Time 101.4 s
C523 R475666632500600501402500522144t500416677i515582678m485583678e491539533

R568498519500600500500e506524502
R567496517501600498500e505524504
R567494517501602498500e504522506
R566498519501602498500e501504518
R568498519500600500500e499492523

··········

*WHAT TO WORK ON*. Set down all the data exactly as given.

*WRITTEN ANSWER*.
Time 101.4 s
C523 R475666632500600501402500522144t500416677i515582678m485583678e491539533

R568498519500600500500e506524502
R567496517501600498500e505524504
R567494517501602498500e504522506
R566498519501602498500e501504518
R568498519500600500500e499492523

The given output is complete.